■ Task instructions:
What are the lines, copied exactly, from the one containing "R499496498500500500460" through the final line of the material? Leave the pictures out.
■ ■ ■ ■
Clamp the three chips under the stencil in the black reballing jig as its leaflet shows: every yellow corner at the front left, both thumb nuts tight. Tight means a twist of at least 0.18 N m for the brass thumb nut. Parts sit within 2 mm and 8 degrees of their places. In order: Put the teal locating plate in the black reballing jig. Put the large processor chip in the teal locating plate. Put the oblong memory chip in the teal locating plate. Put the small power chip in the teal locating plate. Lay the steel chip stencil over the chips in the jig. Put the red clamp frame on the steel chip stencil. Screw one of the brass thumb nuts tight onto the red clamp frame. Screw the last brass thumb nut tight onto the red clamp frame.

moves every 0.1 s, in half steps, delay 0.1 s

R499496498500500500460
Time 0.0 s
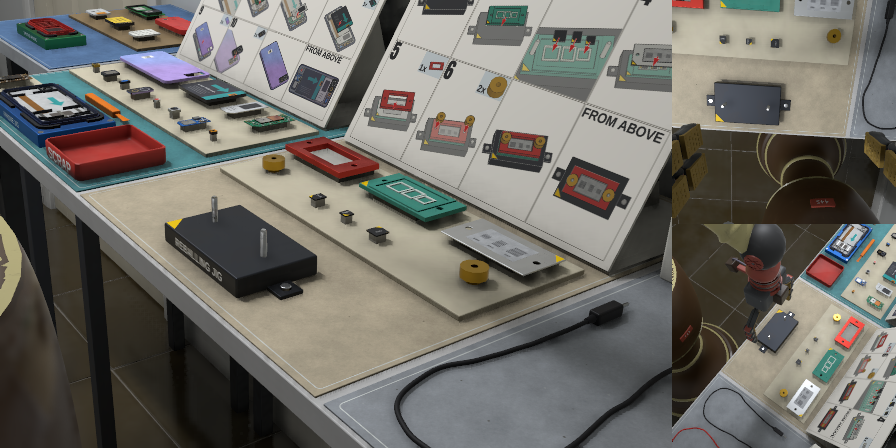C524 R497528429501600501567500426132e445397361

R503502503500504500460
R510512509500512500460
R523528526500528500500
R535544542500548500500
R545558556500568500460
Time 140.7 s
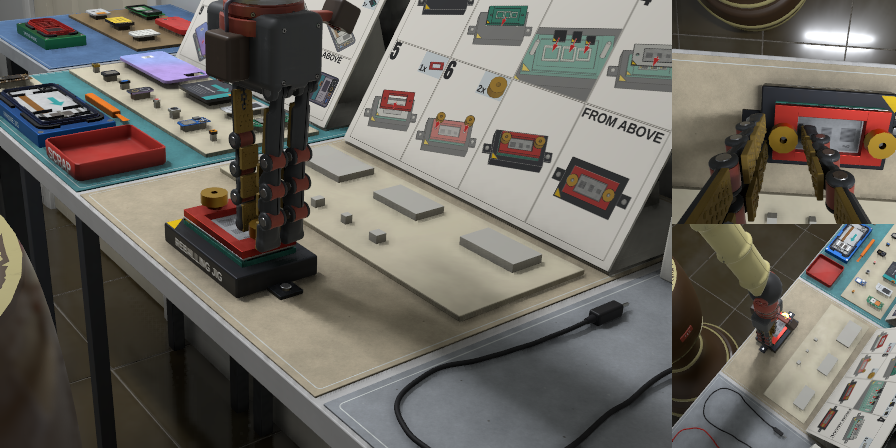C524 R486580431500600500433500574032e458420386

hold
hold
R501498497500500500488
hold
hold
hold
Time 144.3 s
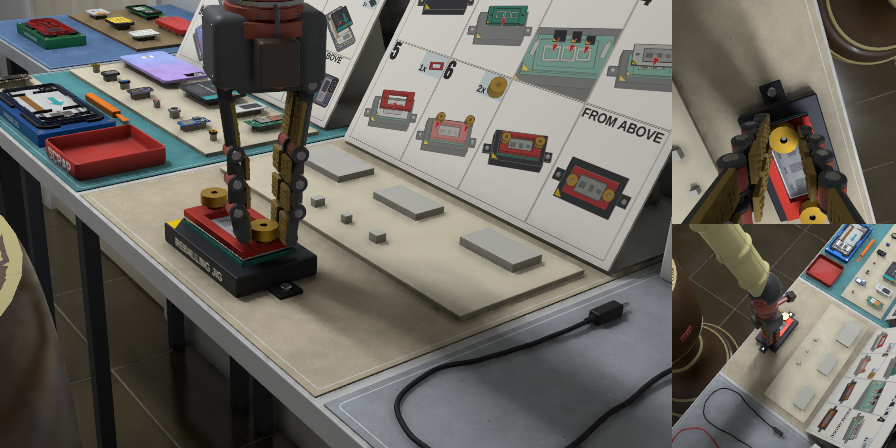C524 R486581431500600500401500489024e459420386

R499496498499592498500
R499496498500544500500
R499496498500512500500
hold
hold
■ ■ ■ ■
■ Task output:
R499496498500500500460
Time 0.0 s
C524 R497528429501600501567500426132e445397361

R503502503500504500460
R510512509500512500460
R523528526500528500500
R535544542500548500500
R545558556500568500460
Time 140.7 s
C524 R486580431500600500433500574032e458420386

hold
hold
R501498497500500500488
hold
hold
hold
Time 144.3 s
C524 R486581431500600500401500489024e459420386

R499496498499592498500
R499496498500544500500
R499496498500512500500
hold
hold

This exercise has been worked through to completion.